Сады диссидентов - стр. 42
– Ох!
Послушай, хотел сказать ему Цицерон, у Цицерона Лукинса есть собственные родители, бабушки-дедушки и прочая родня, есть свои покойники, которых надо оплакивать, и ни один из них не еврей, не ирландец и даже близко к ним не стоял. Все они – чернокожие. А ты, рыжеволосый лысеющий призрак с этим твоим вкрадчиво-нейтральным выговором, не выдающим в тебе даже ньюйоркца, – ты волен раствориться в великой белокожей массе. Чего тебе еще надо? Цицерон давно выбрал себе спасительную тропу в жизни: он приучился отличать навалившиеся на его шкуру седла, которые еще можно сбросить, от въевшихся в нее клейм и шрамов, которые суждено носить всю жизнь. Саннисайд и весь Куинс, Роза и Мирьям Циммер, разочаровавшиеся коммунисты, Ленни Ангруш и его разнообразные сумасбродства, – нет, хватит! Все это – седла. И Цицерон отбросил их в сторону. К пятидесяти шести годам он заслужил такое право.
Почему это Цицерон Лукинс должен становиться для Серджиуса Гогана каким-то волшебным негром, его Багером Вансом, его Обамой, и дотягивать его до “момента понимания”? Хотя, пожалуй, Цицерон и является таким негром-колдуном для всех. Так сказать, профессиональным волшебным негром. В этом и заключалась его привилегия здесь, в Багинсток-колледже, да и раньше, в Принстоне, тоже. Он становился компасом в духовных странствиях белых гетеросексуалов. Цицерон мастерски направлял стрелку компаса туда, куда ему было нужно, и в точности знал, когда – и сколько именно раз – употребить нецензурное слово, чтобы шокировать их, а когда просто пощекотать их словом “негр” или “негритянский”.
Когда-то давно Цицерон Лукинс сбежал из того мира, о котором теперь расспрашивал его Серджиус. Сбежал от бабки Серджиуса, Розы Циммер. После школы он вырвался из лап Розы, удрал, как до этого удрала от нее дочь Мирьям – мать Серджиуса. Он сбежал из Нью-Йорка в Принстон, в гущу научной жизни. Его успехи на академическом поприще были приятным подношением Розе: надо же, она сотворила чудо – воспитала чернокожего умника! Но эти же успехи и отдалили Цицерона от Розы, дали ему свободу самому творить чудеса, которые ошарашивали и огорчали ее, – а именно, половые и теоретические извращения. Мелкая месть с его стороны: ведь Розин марксизм исчерпывался Марксом. Однажды, когда Цицерон попробовал скормить ей немножко Делёза и Гваттари, она заартачилась.

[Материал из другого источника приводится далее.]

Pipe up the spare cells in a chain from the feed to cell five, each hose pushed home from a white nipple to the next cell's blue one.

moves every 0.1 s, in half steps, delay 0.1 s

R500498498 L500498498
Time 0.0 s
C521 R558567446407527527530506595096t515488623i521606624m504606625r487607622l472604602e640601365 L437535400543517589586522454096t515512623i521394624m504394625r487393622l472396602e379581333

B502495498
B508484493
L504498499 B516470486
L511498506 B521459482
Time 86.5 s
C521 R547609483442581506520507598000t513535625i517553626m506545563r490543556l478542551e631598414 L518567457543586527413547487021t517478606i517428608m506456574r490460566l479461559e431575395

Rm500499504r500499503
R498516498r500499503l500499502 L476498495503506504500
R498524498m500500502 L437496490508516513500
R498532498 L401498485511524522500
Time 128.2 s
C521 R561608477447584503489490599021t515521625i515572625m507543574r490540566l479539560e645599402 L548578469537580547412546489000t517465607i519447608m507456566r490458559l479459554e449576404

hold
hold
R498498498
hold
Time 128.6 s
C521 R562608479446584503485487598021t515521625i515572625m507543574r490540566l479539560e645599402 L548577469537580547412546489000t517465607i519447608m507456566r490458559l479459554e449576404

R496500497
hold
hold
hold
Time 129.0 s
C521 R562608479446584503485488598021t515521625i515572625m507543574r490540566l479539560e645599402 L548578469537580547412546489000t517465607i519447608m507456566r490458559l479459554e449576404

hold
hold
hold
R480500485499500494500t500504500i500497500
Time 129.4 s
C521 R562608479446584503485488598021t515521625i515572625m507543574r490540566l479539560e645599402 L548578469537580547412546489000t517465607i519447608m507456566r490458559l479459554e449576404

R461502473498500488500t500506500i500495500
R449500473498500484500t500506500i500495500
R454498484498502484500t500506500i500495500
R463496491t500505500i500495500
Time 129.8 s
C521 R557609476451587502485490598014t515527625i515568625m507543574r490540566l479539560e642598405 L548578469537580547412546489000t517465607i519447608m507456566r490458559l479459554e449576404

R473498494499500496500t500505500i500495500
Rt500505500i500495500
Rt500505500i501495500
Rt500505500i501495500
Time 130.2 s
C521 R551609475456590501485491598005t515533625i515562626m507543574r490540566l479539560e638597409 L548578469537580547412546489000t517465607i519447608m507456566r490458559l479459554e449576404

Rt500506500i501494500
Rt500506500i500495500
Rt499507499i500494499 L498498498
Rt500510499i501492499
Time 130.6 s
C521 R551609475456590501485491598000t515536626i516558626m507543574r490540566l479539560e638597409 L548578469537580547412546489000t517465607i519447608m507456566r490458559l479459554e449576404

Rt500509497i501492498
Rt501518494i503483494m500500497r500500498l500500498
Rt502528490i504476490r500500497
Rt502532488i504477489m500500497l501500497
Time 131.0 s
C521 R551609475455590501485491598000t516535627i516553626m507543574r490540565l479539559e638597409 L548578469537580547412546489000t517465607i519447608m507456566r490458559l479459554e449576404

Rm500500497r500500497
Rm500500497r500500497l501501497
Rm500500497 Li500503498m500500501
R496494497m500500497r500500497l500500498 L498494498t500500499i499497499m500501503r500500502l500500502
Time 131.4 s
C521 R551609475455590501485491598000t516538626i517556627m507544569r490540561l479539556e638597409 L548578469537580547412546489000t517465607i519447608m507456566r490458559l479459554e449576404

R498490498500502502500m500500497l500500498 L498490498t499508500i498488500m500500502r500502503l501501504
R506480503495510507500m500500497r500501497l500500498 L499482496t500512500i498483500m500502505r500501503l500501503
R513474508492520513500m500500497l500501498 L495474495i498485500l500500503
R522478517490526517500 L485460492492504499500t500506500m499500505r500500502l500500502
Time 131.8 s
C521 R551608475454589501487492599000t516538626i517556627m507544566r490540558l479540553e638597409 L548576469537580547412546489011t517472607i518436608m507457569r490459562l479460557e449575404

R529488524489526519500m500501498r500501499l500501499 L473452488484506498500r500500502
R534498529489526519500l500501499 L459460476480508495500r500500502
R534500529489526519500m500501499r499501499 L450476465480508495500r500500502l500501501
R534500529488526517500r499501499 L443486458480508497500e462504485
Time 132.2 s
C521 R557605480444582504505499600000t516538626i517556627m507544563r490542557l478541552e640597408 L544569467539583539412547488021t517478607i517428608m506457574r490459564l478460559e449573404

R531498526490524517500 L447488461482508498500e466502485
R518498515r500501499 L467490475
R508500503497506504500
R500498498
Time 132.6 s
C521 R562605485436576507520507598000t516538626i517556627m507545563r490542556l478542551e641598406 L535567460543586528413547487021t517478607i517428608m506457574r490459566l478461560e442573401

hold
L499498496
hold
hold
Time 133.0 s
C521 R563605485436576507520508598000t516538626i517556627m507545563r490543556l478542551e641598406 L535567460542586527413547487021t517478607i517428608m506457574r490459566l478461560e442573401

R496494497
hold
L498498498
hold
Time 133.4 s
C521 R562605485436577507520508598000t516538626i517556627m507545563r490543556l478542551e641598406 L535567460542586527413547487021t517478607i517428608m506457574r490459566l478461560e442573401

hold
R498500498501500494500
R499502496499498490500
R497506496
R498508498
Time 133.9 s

После окончания курса Цицерон сбежал на запад, в Орегонский университет, желая оказаться подальше от евреев, от Гарлема с его скопищами негров, попасть в такое место, где самого его будут воспринимать иначе – как чужака-эмиссара на границе. Как самую экзотическую рыбу в любом мелком пруду. Потом он нашел работу получше – в Блумингтоне, штат Индиана. Но, как показалось Цицерону, в Индиане по-прежнему пахло ку-клукс-кланом: ему так и мерещилась вонь старых виселиц, гниющих под амбарными крышами. Вскоре, по счастью, подвернулся Багинсток-колледж, где ему предложили учебную нагрузку поменьше – в обмен на право стать ручным медведем города Камбоу. Побережье штата Мэн напоминало Цицерону то, что больше всего полюбилось ему в Орегоне: те же каменистые вольные просторы, то же подчинение человеческой жизни ландшафту. И вот Цицерон отправился на самую окраину города и купил самый дорогой дом в бухте Камбоу-Коув, какой показали ему после долгих уговоров местные торговцы недвижимостью. Так он принялся нахально мозолить глаза соседним кичливым домам. И здесь при первой же возможности он убегал в море. Как-то раз он услышал от коллеги, плававшего с ним вместе, что в одном из индейских языков океан обозначается словом, которое переводится как “лекарство”. Цицерон никогда даже не проверял, соответствует ли это истине, – до того ему полюбилось само сравнение.